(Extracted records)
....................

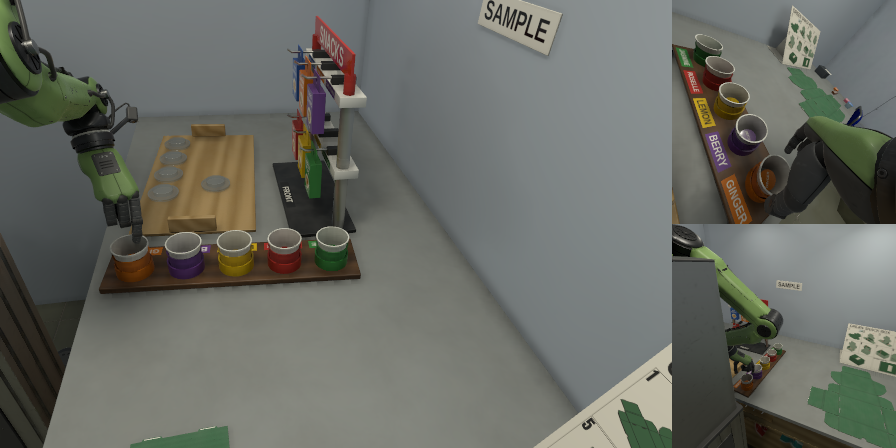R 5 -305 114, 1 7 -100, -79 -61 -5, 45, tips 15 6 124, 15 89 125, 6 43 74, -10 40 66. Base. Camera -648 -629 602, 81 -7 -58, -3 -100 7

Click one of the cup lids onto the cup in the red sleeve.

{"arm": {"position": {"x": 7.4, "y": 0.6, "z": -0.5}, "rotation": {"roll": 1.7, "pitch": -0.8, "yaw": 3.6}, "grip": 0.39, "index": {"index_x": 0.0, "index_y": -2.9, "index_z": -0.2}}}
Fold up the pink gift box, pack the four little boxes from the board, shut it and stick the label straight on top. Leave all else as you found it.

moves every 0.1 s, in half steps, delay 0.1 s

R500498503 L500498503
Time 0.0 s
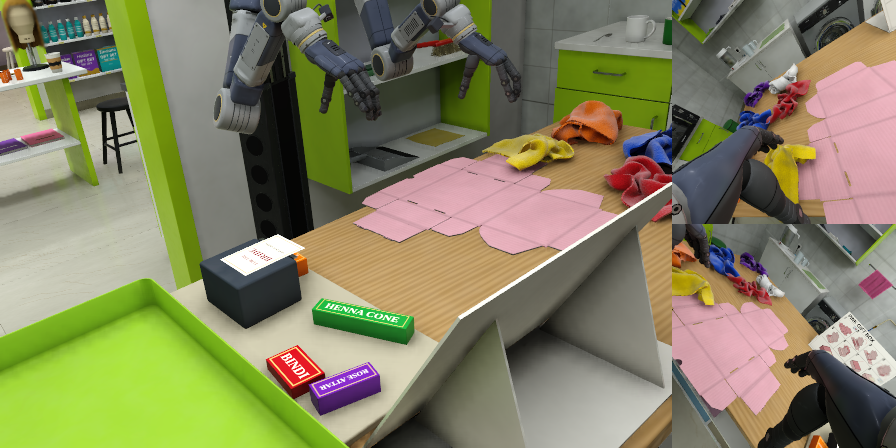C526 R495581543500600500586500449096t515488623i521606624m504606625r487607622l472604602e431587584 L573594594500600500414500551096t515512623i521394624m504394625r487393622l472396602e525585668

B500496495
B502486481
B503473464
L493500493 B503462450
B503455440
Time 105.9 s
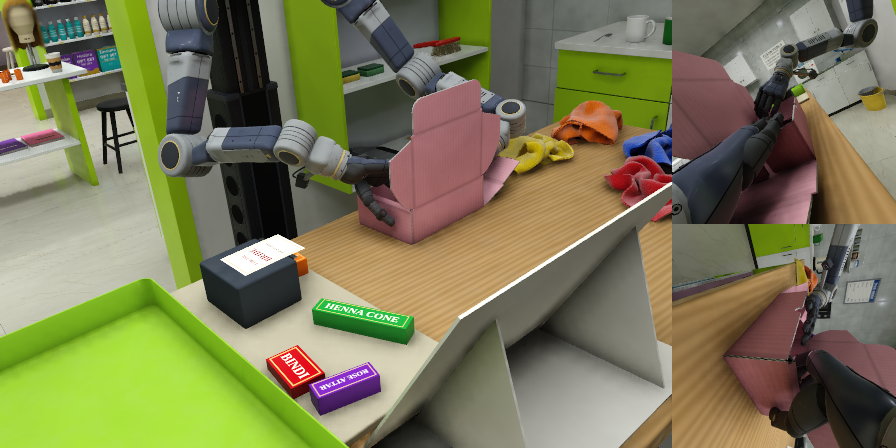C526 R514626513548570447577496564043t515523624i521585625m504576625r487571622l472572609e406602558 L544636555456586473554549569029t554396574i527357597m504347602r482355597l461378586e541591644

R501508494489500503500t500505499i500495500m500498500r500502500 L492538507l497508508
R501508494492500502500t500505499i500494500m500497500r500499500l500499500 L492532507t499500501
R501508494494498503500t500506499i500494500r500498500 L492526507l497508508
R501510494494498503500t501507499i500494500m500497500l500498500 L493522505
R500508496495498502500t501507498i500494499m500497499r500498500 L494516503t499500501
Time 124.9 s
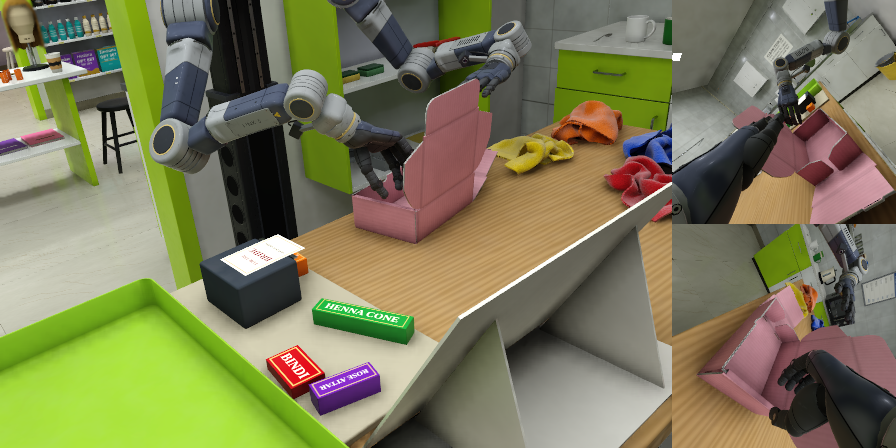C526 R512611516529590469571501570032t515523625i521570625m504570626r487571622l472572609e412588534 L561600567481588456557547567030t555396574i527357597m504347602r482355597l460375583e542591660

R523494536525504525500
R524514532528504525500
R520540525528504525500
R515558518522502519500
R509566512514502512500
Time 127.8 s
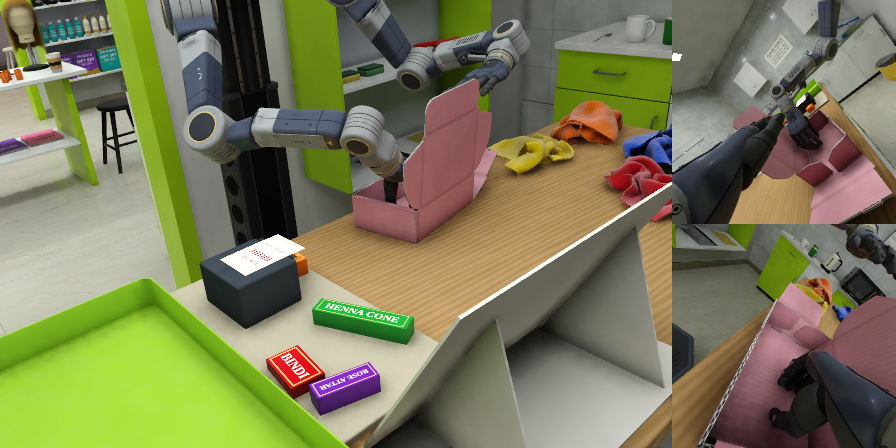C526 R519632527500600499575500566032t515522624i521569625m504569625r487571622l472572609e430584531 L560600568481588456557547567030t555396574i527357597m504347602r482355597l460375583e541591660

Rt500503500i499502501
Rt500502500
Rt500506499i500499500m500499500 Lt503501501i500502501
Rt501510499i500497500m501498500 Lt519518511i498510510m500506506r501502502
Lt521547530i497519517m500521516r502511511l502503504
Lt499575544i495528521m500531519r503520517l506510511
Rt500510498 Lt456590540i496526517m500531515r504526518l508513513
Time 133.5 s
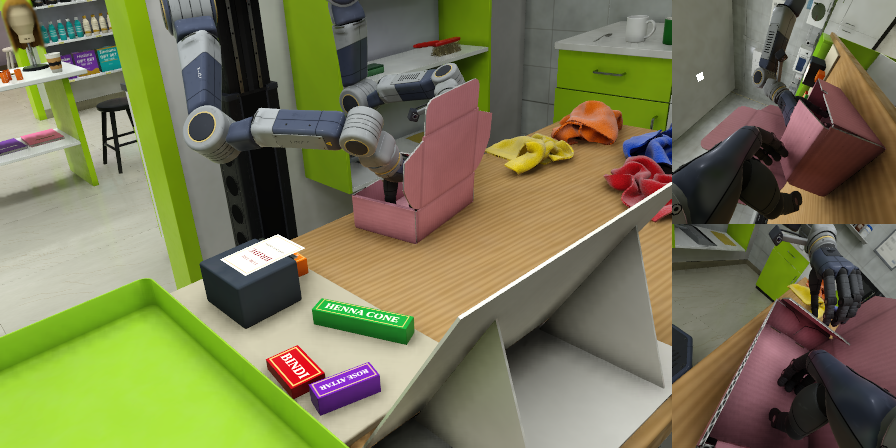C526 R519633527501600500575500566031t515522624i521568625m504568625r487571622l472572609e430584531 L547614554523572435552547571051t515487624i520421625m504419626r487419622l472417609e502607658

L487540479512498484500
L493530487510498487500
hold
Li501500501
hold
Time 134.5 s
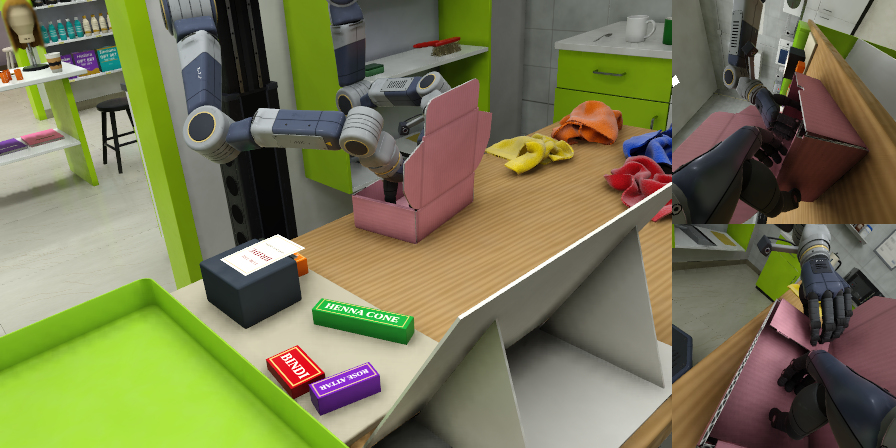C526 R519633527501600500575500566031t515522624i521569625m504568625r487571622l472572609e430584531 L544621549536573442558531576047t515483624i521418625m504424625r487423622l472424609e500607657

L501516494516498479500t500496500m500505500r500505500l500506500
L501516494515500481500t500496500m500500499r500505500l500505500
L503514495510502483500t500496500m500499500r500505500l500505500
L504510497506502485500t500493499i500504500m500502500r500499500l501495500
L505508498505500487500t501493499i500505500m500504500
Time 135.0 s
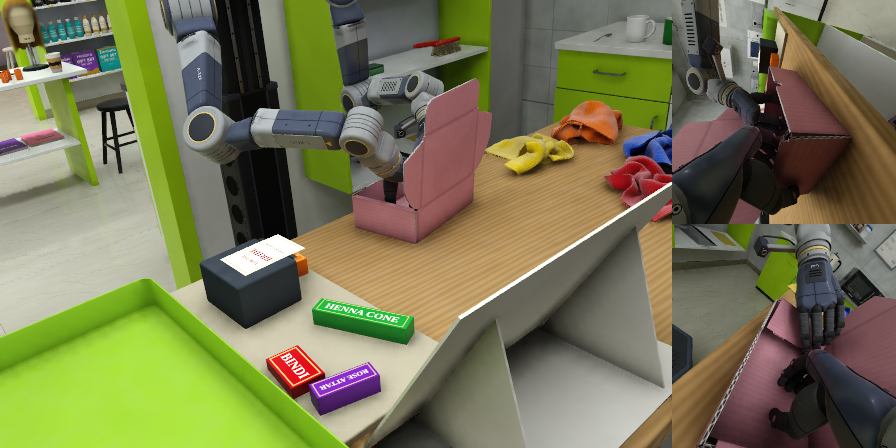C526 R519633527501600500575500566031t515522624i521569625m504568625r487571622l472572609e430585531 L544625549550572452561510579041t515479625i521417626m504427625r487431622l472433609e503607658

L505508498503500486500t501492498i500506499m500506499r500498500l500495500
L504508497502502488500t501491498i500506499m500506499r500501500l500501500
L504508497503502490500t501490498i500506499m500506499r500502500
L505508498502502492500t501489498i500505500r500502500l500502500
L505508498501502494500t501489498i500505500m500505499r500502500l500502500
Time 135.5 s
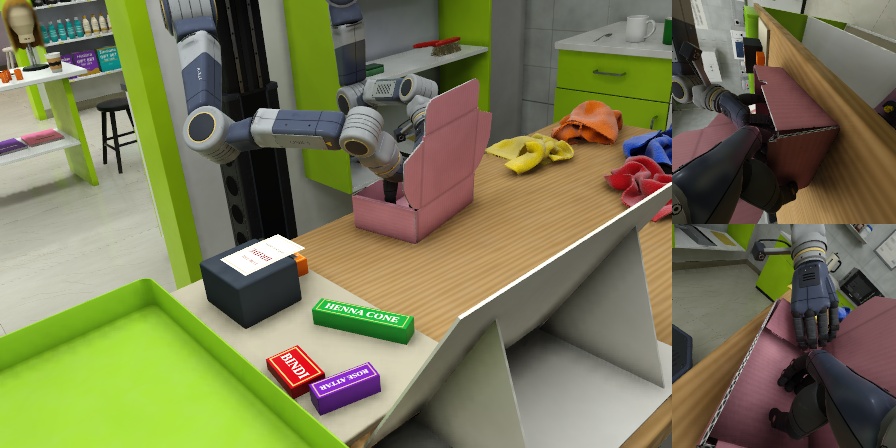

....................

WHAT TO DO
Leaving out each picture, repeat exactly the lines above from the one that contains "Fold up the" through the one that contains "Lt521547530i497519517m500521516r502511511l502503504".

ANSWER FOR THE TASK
Fold up the pink gift box, pack the four little boxes from the board, shut it and stick the label straight on top. Leave all else as you found it.

moves every 0.1 s, in half steps, delay 0.1 s

R500498503 L500498503
Time 0.0 s
C526 R495581543500600500586500449096t515488623i521606624m504606625r487607622l472604602e431587584 L573594594500600500414500551096t515512623i521394624m504394625r487393622l472396602e525585668

B500496495
B502486481
B503473464
L493500493 B503462450
B503455440
Time 105.9 s
C526 R514626513548570447577496564043t515523624i521585625m504576625r487571622l472572609e406602558 L544636555456586473554549569029t554396574i527357597m504347602r482355597l461378586e541591644

R501508494489500503500t500505499i500495500m500498500r500502500 L492538507l497508508
R501508494492500502500t500505499i500494500m500497500r500499500l500499500 L492532507t499500501
R501508494494498503500t500506499i500494500r500498500 L492526507l497508508
R501510494494498503500t501507499i500494500m500497500l500498500 L493522505
R500508496495498502500t501507498i500494499m500497499r500498500 L494516503t499500501
Time 124.9 s
C526 R512611516529590469571501570032t515523625i521570625m504570626r487571622l472572609e412588534 L561600567481588456557547567030t555396574i527357597m504347602r482355597l460375583e542591660

R523494536525504525500
R524514532528504525500
R520540525528504525500
R515558518522502519500
R509566512514502512500
Time 127.8 s
C526 R519632527500600499575500566032t515522624i521569625m504569625r487571622l472572609e430584531 L560600568481588456557547567030t555396574i527357597m504347602r482355597l460375583e541591660

Rt500503500i499502501
Rt500502500
Rt500506499i500499500m500499500 Lt503501501i500502501
Rt501510499i500497500m501498500 Lt519518511i498510510m500506506r501502502
Lt521547530i497519517m500521516r502511511l502503504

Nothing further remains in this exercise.